On today's class I made a Self-Portrait. I decided to emphasize the inner feelings which I have been struggled during lockdown and Christmas break.
I tried to show the different perspective of self portrait. A new brief and new look.
I also tried to avoid the traditional frame, posture, tedious shot with straight forward message. Like ''it's me'' - that is all. But that is dumb. I took it by artistic, deeper way. My perspective. Let's see the world by my eyes.
I wanted to show the perpective of the stranger. Who just entered to the room. Then all the action starts. Some of the significant objects (with remberance of this time) and me, laying on the bed, covered with blanket.
The position and diagonals of this art are not made by the accident. Basing on my culture knoweledge, I connected two paintings from baroque artists.
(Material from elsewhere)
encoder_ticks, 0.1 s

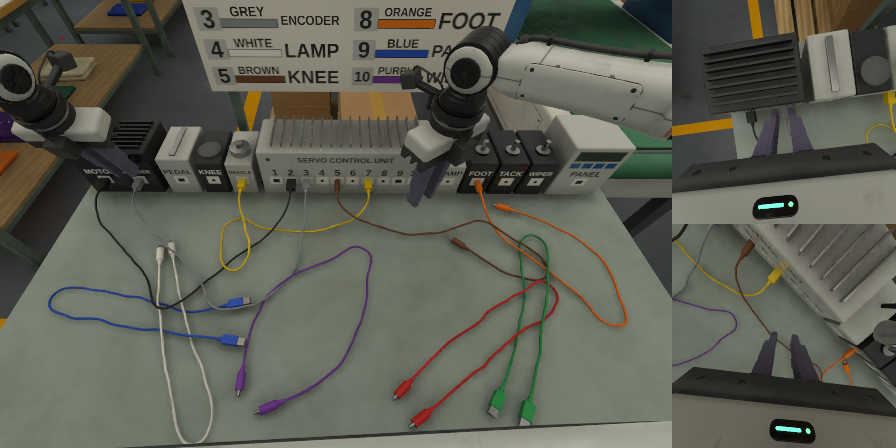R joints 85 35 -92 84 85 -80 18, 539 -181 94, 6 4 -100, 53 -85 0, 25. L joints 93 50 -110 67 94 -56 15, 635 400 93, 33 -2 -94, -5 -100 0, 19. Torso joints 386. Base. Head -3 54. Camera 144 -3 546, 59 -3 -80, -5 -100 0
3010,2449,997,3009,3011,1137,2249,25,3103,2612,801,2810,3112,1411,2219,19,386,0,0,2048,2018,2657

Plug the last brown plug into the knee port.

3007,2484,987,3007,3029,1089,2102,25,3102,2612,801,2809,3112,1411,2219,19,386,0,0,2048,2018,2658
The first, is named The Death of Sardanapalus (1827) from the brush of Eugène Delacroix. It currently hangs in Musem Louvre in Paris.
It present a death itself. Rather the moment before it will happened. The greater capture of surrender and total destructre. It looks like a never ending story. How the kingdom of this historical emperor ended. With such a dramatic, full of essentials picture.
The second one relates to the previous topic. It is an essence of baroque atmosphere, full of tension and uncertainty. The Entombment of Christ, famous Caravaggio painting from 1603-1604. Currently is in the Vatican Pinacoteca. No suprisingly, it has many copies. But the essential dramatic again, has been pictured with increlable result. With one I am sure, it is one of the painting in the history, which turned the aim of art. To amaze the audience. By expression extracted from the artist, viewer stteping into darker world. Of pain, scream of loosing and dying. The gesture of touching the stone, it means touching of death. The cold stone... Being naked and ready for the last farewell.
Yes, it was a shorter explanation of my artistic investigation. But it is just a beginning.
(I will change the spelling and grammar later)
Resources:
anonymous,. The Death of Sardanapalus. [Online] Available from: https://en.wikipedia.org/wiki/The_Death_of_Sardanapalus [Accessed 11/1/2021]
anonymous,. The Entombment of Christ (Caravaggio). [Online] Available from: https://en.wikipedia.org/wiki/The_Entombment_of_Christ_(Caravaggio) [Accessed 11/1/2021]
DELACROIX, E. La Mort de Sardanapale. [Oil on canvas] In: (1827)Paris: Musée du Louvre,
CARAVAGGIO. The Entombment of Christ. [Oil on canvas] In: (1603)Vatican City: Vatican Pinacoteca,
A really good post, with some very thoughtful ideas and reasons for creating the image you made. Also an inventive approach to the self portrait, describing the way a lot of us feel about life at the moment. Remember to add a click through link underneath your research images so we can go directly to your source material. Good effort, keep it up!